Hart Publishing has released a number of new titles, including:
Marc T Moore, Corporate
Governance in the Shadow of the State
Over recent decades corporate governance has developed
an increasingly high profile in legal scholarship and practice, especially in
the US and UK. But despite widespread interest, there remains considerable
uncertainty about how exactly corporate governance should be defined and
understood. In this important work, Marc Moore critically analyses the core
dimensions of corporate governance law in these two countries, seeking to
determine the fundamental nature of corporate governance as a subject of legal
enquiry. In particular, Moore examines whether Anglo-American corporate
governance is most appropriately understood as an aspect of 'private'
(facilitative) law, or as a part of 'public' (regulatory) law. In contrast to
the dominant contractarian understanding of the subject, which sees corporate
governance as an institutional response to investors' market-driven private
preferences, this book defines corporate governance as the manifestly public
problem of securing the legitimacy – and, in turn, sustainability – of
discretionary administrative power within large economic organisations. It
emphasises the central importance of formal accountability norms in
legitimating corporate managers' continuing possession and exercise of such
power, and demonstrates the structural necessity of mandatory public regulation
in this regard. In doing so it highlights the significant and conceptually
irreducible role of the regulatory state in determining the key contours of the
Anglo-American corporate governance framework. The normative effect is to
extend the state's acceptable policy-making role in corporate governance, as an
essential supplement to private ordering dynamics.
Antoine Vauchez and Bruno
de Witte (eds), Lawyering
Europe: European Law as a
Transnational Social Field
While scholarly writing has dealt with the role of law
in the process of European integration, so far it has shed little light on the
lawyers and communities of lawyers involved in that process. Law has been one
of the most thoroughly investigated aspects of the European integration
process, and EU law has become a well-established academic discipline, with the
emergence more recently of an impressive body of legal and political science
literature on 'European law in context'. Yet this field has been dominated by
an essentially judicial narrative, focused on the role of the European courts,
underestimating in the process the multifaceted roles lawyers and law play in
the EU polity, notably the roles they play beyond the litigation arena. This
volume seeks to promote a deeper understanding of European law as a social and
political phenomenon, presenting a more complete view of the European legal
field by looking beyond the courts, and at the same time broadening the
scholarly horizon by exploring the ways in which European law is actually made.

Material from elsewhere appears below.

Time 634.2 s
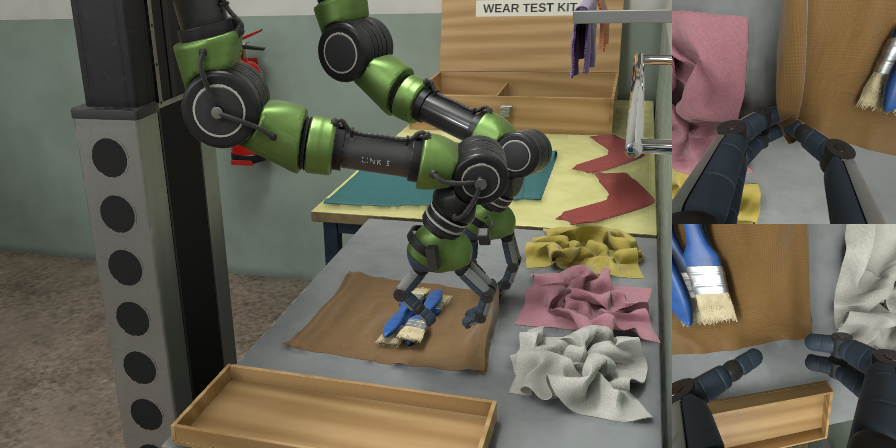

To do this it describes the roles of the great variety of actors who stand
behind legal norms and decisions, bringing together perspectives from various
disciplines (law, political science, political sociology and history), to offer
a global multi-disciplinary reassessment of the role of 'law' and 'lawyers' in
the European integration process.
Mikael Rask Madsen and Gert
Verschraegen (eds), Making
Human Rights Intelligible: Towards a
Sociology of Human Rights
Human rights have become a defining feature of
contemporary society, permeating public discourse on politics, law and culture.
But why did human rights emerge as a key social force in our time and what is
the relationship between rights and the structures of both national and
international society? By highlighting the institutional and socio-cultural
context of human rights, this timely and thought-provoking collection provides
illuminating insights into the emergence and contemporary societal significance
of human rights. Drawn from both sides of the Atlantic and adhering to
refreshingly different theoretical orientations, the contributors to this
volume show how sociology can develop our understanding of human rights and how
the emergence of human rights relates to classical sociological questions such
as social change, modernisation or state formation. Making Human Rights
Intelligible provides an important sociological account of the
development of international human rights. It will be of interest to human
rights scholars and sociologists of law and anyone wishing to deepen their
understanding of one of the most significant issues of our time.